Melinda Myers: Allow freshly collected seeds to dry for several days before planting or store the dried seeds in the refrigerator until you’re ready to plant. Start with clean containers with drainage holes, flled with a sterile potting or seed starting mix. Leave the papery covering on the seeds intact and lay them on the potting mix. Cover lightly, about 1/8 of an inch, with potting mix. Keep the soil warm (70 to 75 degrees) and moist. Seeds should germinate within 4 to 6 weeks. The seedlings will look like a young chive plant. Move them to a sunny location or under artificial lights as soon as they appear. Keep in mind it will take several years for the plants to reach maturity and start producing flowers.
Red Blotch Treatment
Courtesy Sue Gronholz
“The amaryllis bulbs I store and regrow have red blotches on the leaves and stems. What’s wrong with them?” asks Sue Gronholz of Beaver Dam, Wisconsin.

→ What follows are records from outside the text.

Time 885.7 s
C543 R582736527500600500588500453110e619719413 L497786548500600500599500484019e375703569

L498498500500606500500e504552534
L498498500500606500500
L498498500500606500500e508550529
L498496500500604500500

Melinda Myers: The symptoms match both the name and the description of red blotch, a fungal disease. It may develop at the base of flower stalks and emerging leaves. Infected leaves may become distorted or the stalks could break easily. The disease isn’t fatal, but it can ruin the plant’s appearance. Reduce the risk of disease by buying healthy bulbs, using clean containers and planting in sterile potting mix. Prevent the spread by cleaning tools and stakes used on infected plants with rubbing alcohol. If the disease persists, use a fungicide or replace the bulbs.